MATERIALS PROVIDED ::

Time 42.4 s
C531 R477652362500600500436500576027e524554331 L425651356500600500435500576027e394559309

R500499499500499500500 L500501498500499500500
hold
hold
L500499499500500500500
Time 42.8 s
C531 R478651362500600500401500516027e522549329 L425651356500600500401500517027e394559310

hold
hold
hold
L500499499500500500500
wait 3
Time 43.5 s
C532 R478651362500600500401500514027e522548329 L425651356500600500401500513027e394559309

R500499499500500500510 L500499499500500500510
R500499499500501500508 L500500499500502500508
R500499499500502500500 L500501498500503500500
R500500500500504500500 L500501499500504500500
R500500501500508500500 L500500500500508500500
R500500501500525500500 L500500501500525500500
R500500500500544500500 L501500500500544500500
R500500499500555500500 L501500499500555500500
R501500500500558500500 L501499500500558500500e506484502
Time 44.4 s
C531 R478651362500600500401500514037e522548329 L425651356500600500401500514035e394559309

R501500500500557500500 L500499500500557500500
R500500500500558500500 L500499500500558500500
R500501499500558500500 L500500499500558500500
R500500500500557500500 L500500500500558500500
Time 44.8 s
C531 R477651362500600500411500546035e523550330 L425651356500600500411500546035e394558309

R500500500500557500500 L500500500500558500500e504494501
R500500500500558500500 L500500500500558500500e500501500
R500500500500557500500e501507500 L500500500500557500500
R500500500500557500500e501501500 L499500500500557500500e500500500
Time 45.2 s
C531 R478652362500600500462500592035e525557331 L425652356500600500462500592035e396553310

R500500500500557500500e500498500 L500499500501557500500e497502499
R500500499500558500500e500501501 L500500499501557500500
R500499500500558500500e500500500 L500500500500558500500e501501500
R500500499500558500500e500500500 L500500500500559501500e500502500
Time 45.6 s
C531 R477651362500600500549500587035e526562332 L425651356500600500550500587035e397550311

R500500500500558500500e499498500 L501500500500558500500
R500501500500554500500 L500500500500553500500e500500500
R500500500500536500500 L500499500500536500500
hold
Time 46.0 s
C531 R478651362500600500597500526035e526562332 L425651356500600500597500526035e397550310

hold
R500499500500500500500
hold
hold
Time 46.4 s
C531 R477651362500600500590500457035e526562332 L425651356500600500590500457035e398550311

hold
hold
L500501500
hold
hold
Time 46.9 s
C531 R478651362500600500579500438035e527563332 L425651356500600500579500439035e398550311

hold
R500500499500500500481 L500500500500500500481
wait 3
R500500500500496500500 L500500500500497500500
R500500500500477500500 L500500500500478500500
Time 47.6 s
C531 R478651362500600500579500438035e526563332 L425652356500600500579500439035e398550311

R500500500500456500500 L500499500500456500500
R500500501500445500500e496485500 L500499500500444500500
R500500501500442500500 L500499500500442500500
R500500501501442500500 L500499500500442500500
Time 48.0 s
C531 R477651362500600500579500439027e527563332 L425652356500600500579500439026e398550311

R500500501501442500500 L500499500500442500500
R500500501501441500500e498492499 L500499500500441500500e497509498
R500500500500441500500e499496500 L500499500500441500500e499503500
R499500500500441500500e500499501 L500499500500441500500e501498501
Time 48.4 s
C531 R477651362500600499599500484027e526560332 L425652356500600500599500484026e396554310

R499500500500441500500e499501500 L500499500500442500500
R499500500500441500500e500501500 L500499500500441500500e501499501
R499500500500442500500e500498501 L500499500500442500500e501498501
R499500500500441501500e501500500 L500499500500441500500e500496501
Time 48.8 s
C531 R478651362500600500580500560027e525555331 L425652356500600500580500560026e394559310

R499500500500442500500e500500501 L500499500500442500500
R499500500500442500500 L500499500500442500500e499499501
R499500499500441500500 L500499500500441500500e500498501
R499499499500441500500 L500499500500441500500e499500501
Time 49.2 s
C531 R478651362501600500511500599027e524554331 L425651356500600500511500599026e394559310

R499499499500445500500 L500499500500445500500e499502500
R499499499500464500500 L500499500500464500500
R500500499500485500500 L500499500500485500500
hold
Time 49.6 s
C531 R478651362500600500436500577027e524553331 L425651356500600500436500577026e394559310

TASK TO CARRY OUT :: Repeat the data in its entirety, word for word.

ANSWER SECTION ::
Time 42.4 s
C531 R477652362500600500436500576027e524554331 L425651356500600500435500576027e394559309

R500499499500499500500 L500501498500499500500
hold
hold
L500499499500500500500
Time 42.8 s
C531 R478651362500600500401500516027e522549329 L425651356500600500401500517027e394559310

hold
hold
hold
L500499499500500500500
wait 3
Time 43.5 s
C532 R478651362500600500401500514027e522548329 L425651356500600500401500513027e394559309

R500499499500500500510 L500499499500500500510
R500499499500501500508 L500500499500502500508
R500499499500502500500 L500501498500503500500
R500500500500504500500 L500501499500504500500
R500500501500508500500 L500500500500508500500
R500500501500525500500 L500500501500525500500
R500500500500544500500 L501500500500544500500
R500500499500555500500 L501500499500555500500
R501500500500558500500 L501499500500558500500e506484502
Time 44.4 s
C531 R478651362500600500401500514037e522548329 L425651356500600500401500514035e394559309

R501500500500557500500 L500499500500557500500
R500500500500558500500 L500499500500558500500
R500501499500558500500 L500500499500558500500
R500500500500557500500 L500500500500558500500
Time 44.8 s
C531 R477651362500600500411500546035e523550330 L425651356500600500411500546035e394558309

R500500500500557500500 L500500500500558500500e504494501
R500500500500558500500 L500500500500558500500e500501500
R500500500500557500500e501507500 L500500500500557500500
R500500500500557500500e501501500 L499500500500557500500e500500500
Time 45.2 s
C531 R478652362500600500462500592035e525557331 L425652356500600500462500592035e396553310

R500500500500557500500e500498500 L500499500501557500500e497502499
R500500499500558500500e500501501 L500500499501557500500
R500499500500558500500e500500500 L500500500500558500500e501501500
R500500499500558500500e500500500 L500500500500559501500e500502500
Time 45.6 s
C531 R477651362500600500549500587035e526562332 L425651356500600500550500587035e397550311

R500500500500558500500e499498500 L501500500500558500500
R500501500500554500500 L500500500500553500500e500500500
R500500500500536500500 L500499500500536500500
hold
Time 46.0 s
C531 R478651362500600500597500526035e526562332 L425651356500600500597500526035e397550310

hold
R500499500500500500500
hold
hold
Time 46.4 s
C531 R477651362500600500590500457035e526562332 L425651356500600500590500457035e398550311

hold
hold
L500501500
hold
hold
Time 46.9 s
C531 R478651362500600500579500438035e527563332 L425651356500600500579500439035e398550311

hold
R500500499500500500481 L500500500500500500481
wait 3
R500500500500496500500 L500500500500497500500
R500500500500477500500 L500500500500478500500
Time 47.6 s
C531 R478651362500600500579500438035e526563332 L425652356500600500579500439035e398550311

R500500500500456500500 L500499500500456500500
R500500501500445500500e496485500 L500499500500444500500
R500500501500442500500 L500499500500442500500
R500500501501442500500 L500499500500442500500
Time 48.0 s
C531 R477651362500600500579500439027e527563332 L425652356500600500579500439026e398550311

R500500501501442500500 L500499500500442500500
R500500501501441500500e498492499 L500499500500441500500e497509498
R500500500500441500500e499496500 L500499500500441500500e499503500
R499500500500441500500e500499501 L500499500500441500500e501498501
Time 48.4 s
C531 R477651362500600499599500484027e526560332 L425652356500600500599500484026e396554310

R499500500500441500500e499501500 L500499500500442500500
R499500500500441500500e500501500 L500499500500441500500e501499501
R499500500500442500500e500498501 L500499500500442500500e501498501
R499500500500441501500e501500500 L500499500500441500500e500496501
Time 48.8 s
C531 R478651362500600500580500560027e525555331 L425652356500600500580500560026e394559310

R499500500500442500500e500500501 L500499500500442500500
R499500500500442500500 L500499500500442500500e499499501
R499500499500441500500 L500499500500441500500e500498501
R499499499500441500500 L500499500500441500500e499500501
Time 49.2 s
C531 R478651362501600500511500599027e524554331 L425651356500600500511500599026e394559310

R499499499500445500500 L500499500500445500500e499502500
R499499499500464500500 L500499500500464500500
R500500499500485500500 L500499500500485500500
hold
Time 49.6 s
C531 R478651362500600500436500577027e524553331 L425651356500600500436500577026e394559310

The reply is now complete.